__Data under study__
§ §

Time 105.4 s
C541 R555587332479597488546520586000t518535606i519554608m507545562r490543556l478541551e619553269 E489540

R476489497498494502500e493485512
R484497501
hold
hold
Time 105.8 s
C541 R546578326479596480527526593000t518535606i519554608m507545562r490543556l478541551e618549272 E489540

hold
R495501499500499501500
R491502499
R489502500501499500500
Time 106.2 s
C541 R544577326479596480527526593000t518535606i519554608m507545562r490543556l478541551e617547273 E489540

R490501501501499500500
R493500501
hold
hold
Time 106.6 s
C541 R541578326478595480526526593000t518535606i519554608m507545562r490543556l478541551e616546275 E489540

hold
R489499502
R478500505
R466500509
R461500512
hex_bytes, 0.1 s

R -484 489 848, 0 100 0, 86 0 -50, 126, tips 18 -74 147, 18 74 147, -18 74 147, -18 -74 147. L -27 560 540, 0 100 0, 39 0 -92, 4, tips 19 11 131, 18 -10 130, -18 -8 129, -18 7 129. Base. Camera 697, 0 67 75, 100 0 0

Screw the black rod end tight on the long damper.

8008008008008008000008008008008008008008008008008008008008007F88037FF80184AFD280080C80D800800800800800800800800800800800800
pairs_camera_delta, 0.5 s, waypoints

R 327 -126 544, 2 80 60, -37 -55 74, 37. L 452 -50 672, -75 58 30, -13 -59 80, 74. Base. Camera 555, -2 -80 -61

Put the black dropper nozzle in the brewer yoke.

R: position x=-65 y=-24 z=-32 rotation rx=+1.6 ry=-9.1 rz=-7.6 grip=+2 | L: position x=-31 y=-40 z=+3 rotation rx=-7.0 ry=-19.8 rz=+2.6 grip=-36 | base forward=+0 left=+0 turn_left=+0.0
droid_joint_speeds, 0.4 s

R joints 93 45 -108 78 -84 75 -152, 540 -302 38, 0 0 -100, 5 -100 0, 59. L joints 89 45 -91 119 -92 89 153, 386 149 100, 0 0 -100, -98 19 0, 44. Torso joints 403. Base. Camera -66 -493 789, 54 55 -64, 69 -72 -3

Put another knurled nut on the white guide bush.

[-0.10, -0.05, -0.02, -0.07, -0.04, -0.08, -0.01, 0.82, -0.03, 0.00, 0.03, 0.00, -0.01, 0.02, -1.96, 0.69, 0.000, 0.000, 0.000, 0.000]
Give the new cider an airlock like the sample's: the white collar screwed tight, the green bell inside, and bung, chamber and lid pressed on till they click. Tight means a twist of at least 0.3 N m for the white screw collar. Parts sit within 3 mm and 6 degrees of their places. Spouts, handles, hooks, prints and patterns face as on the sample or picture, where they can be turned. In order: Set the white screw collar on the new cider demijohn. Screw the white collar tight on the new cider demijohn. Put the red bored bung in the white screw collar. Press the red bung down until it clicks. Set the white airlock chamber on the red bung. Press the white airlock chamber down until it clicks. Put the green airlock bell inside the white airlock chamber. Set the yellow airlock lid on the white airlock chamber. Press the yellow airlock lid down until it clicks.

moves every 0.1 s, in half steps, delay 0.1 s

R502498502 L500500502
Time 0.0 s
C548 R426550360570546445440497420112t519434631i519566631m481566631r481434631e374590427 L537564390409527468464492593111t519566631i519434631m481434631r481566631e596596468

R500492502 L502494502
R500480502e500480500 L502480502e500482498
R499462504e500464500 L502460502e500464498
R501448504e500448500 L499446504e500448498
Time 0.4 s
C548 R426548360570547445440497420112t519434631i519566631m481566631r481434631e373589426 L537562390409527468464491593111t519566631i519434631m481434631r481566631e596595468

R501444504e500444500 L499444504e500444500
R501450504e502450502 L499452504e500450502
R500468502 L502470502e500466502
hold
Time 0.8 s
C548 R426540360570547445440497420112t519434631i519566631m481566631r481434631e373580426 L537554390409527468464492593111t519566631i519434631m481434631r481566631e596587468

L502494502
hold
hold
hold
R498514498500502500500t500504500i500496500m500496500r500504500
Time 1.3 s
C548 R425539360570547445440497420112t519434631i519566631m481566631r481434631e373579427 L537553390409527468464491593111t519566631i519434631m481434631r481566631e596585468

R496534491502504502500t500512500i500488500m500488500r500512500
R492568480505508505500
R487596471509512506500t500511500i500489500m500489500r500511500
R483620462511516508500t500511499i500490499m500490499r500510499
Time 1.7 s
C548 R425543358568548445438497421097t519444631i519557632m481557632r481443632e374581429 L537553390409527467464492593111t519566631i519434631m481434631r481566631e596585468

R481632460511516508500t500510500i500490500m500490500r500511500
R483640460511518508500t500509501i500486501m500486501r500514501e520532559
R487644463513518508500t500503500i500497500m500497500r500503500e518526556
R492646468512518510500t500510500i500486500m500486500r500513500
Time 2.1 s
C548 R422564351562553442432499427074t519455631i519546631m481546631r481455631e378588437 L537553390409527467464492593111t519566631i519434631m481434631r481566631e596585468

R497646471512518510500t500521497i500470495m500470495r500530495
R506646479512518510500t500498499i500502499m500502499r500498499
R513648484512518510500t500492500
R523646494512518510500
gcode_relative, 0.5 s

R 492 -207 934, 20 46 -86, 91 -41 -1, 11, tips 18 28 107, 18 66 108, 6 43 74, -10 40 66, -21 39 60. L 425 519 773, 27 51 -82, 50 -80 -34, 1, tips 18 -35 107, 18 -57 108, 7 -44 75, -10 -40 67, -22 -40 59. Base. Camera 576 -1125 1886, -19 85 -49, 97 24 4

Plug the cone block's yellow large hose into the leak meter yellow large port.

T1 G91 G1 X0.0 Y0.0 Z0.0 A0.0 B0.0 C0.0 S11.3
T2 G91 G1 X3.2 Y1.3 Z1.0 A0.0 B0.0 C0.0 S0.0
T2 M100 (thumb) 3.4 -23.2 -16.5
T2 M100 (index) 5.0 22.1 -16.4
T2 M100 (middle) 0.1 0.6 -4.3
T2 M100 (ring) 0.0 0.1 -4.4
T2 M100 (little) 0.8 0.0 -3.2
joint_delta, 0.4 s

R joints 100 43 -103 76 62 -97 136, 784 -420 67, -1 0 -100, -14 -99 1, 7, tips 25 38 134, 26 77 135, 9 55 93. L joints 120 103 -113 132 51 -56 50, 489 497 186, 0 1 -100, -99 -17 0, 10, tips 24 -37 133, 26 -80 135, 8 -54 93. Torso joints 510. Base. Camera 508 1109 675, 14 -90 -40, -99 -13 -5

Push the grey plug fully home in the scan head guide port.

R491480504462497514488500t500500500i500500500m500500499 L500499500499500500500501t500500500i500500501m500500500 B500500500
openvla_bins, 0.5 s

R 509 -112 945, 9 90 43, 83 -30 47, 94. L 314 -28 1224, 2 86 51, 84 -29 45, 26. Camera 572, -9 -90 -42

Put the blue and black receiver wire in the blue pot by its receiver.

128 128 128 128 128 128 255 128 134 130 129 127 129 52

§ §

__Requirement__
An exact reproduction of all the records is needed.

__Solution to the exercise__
Time 105.4 s
C541 R555587332479597488546520586000t518535606i519554608m507545562r490543556l478541551e619553269 E489540

R476489497498494502500e493485512
R484497501
hold
hold
Time 105.8 s
C541 R546578326479596480527526593000t518535606i519554608m507545562r490543556l478541551e618549272 E489540

hold
R495501499500499501500
R491502499
R489502500501499500500
Time 106.2 s
C541 R544577326479596480527526593000t518535606i519554608m507545562r490543556l478541551e617547273 E489540

R490501501501499500500
R493500501
hold
hold
Time 106.6 s
C541 R541578326478595480526526593000t518535606i519554608m507545562r490543556l478541551e616546275 E489540

hold
R489499502
R478500505
R466500509
R461500512
hex_bytes, 0.1 s

R -484 489 848, 0 100 0, 86 0 -50, 126, tips 18 -74 147, 18 74 147, -18 74 147, -18 -74 147. L -27 560 540, 0 100 0, 39 0 -92, 4, tips 19 11 131, 18 -10 130, -18 -8 129, -18 7 129. Base. Camera 697, 0 67 75, 100 0 0

Screw the black rod end tight on the long damper.

8008008008008008000008008008008008008008008008008008008008007F88037FF80184AFD280080C80D800800800800800800800800800800800800
pairs_camera_delta, 0.5 s, waypoints

R 327 -126 544, 2 80 60, -37 -55 74, 37. L 452 -50 672, -75 58 30, -13 -59 80, 74. Base. Camera 555, -2 -80 -61

Put the black dropper nozzle in the brewer yoke.

R: position x=-65 y=-24 z=-32 rotation rx=+1.6 ry=-9.1 rz=-7.6 grip=+2 | L: position x=-31 y=-40 z=+3 rotation rx=-7.0 ry=-19.8 rz=+2.6 grip=-36 | base forward=+0 left=+0 turn_left=+0.0
droid_joint_speeds, 0.4 s

R joints 93 45 -108 78 -84 75 -152, 540 -302 38, 0 0 -100, 5 -100 0, 59. L joints 89 45 -91 119 -92 89 153, 386 149 100, 0 0 -100, -98 19 0, 44. Torso joints 403. Base. Camera -66 -493 789, 54 55 -64, 69 -72 -3

Put another knurled nut on the white guide bush.

[-0.10, -0.05, -0.02, -0.07, -0.04, -0.08, -0.01, 0.82, -0.03, 0.00, 0.03, 0.00, -0.01, 0.02, -1.96, 0.69, 0.000, 0.000, 0.000, 0.000]
Give the new cider an airlock like the sample's: the white collar screwed tight, the green bell inside, and bung, chamber and lid pressed on till they click. Tight means a twist of at least 0.3 N m for the white screw collar. Parts sit within 3 mm and 6 degrees of their places. Spouts, handles, hooks, prints and patterns face as on the sample or picture, where they can be turned. In order: Set the white screw collar on the new cider demijohn. Screw the white collar tight on the new cider demijohn. Put the red bored bung in the white screw collar. Press the red bung down until it clicks. Set the white airlock chamber on the red bung. Press the white airlock chamber down until it clicks. Put the green airlock bell inside the white airlock chamber. Set the yellow airlock lid on the white airlock chamber. Press the yellow airlock lid down until it clicks.

moves every 0.1 s, in half steps, delay 0.1 s

R502498502 L500500502
Time 0.0 s
C548 R426550360570546445440497420112t519434631i519566631m481566631r481434631e374590427 L537564390409527468464492593111t519566631i519434631m481434631r481566631e596596468

R500492502 L502494502
R500480502e500480500 L502480502e500482498
R499462504e500464500 L502460502e500464498
R501448504e500448500 L499446504e500448498
Time 0.4 s
C548 R426548360570547445440497420112t519434631i519566631m481566631r481434631e373589426 L537562390409527468464491593111t519566631i519434631m481434631r481566631e596595468

R501444504e500444500 L499444504e500444500
R501450504e502450502 L499452504e500450502
R500468502 L502470502e500466502
hold
Time 0.8 s
C548 R426540360570547445440497420112t519434631i519566631m481566631r481434631e373580426 L537554390409527468464492593111t519566631i519434631m481434631r481566631e596587468

L502494502
hold
hold
hold
R498514498500502500500t500504500i500496500m500496500r500504500
Time 1.3 s
C548 R425539360570547445440497420112t519434631i519566631m481566631r481434631e373579427 L537553390409527468464491593111t519566631i519434631m481434631r481566631e596585468

R496534491502504502500t500512500i500488500m500488500r500512500
R492568480505508505500
R487596471509512506500t500511500i500489500m500489500r500511500
R483620462511516508500t500511499i500490499m500490499r500510499
Time 1.7 s
C548 R425543358568548445438497421097t519444631i519557632m481557632r481443632e374581429 L537553390409527467464492593111t519566631i519434631m481434631r481566631e596585468

R481632460511516508500t500510500i500490500m500490500r500511500
R483640460511518508500t500509501i500486501m500486501r500514501e520532559
R487644463513518508500t500503500i500497500m500497500r500503500e518526556
R492646468512518510500t500510500i500486500m500486500r500513500
Time 2.1 s
C548 R422564351562553442432499427074t519455631i519546631m481546631r481455631e378588437 L537553390409527467464492593111t519566631i519434631m481434631r481566631e596585468

R497646471512518510500t500521497i500470495m500470495r500530495
R506646479512518510500t500498499i500502499m500502499r500498499
R513648484512518510500t500492500
R523646494512518510500
gcode_relative, 0.5 s

R 492 -207 934, 20 46 -86, 91 -41 -1, 11, tips 18 28 107, 18 66 108, 6 43 74, -10 40 66, -21 39 60. L 425 519 773, 27 51 -82, 50 -80 -34, 1, tips 18 -35 107, 18 -57 108, 7 -44 75, -10 -40 67, -22 -40 59. Base. Camera 576 -1125 1886, -19 85 -49, 97 24 4

Plug the cone block's yellow large hose into the leak meter yellow large port.

T1 G91 G1 X0.0 Y0.0 Z0.0 A0.0 B0.0 C0.0 S11.3
T2 G91 G1 X3.2 Y1.3 Z1.0 A0.0 B0.0 C0.0 S0.0
T2 M100 (thumb) 3.4 -23.2 -16.5
T2 M100 (index) 5.0 22.1 -16.4
T2 M100 (middle) 0.1 0.6 -4.3
T2 M100 (ring) 0.0 0.1 -4.4
T2 M100 (little) 0.8 0.0 -3.2
joint_delta, 0.4 s

R joints 100 43 -103 76 62 -97 136, 784 -420 67, -1 0 -100, -14 -99 1, 7, tips 25 38 134, 26 77 135, 9 55 93. L joints 120 103 -113 132 51 -56 50, 489 497 186, 0 1 -100, -99 -17 0, 10, tips 24 -37 133, 26 -80 135, 8 -54 93. Torso joints 510. Base. Camera 508 1109 675, 14 -90 -40, -99 -13 -5

Push the grey plug fully home in the scan head guide port.

R491480504462497514488500t500500500i500500500m500500499 L500499500499500500500501t500500500i500500501m500500500 B500500500
openvla_bins, 0.5 s

R 509 -112 945, 9 90 43, 83 -30 47, 94. L 314 -28 1224, 2 86 51, 84 -29 45, 26. Camera 572, -9 -90 -42

Put the blue and black receiver wire in the blue pot by its receiver.

128 128 128 128 128 128 255 128 134 130 129 127 129 52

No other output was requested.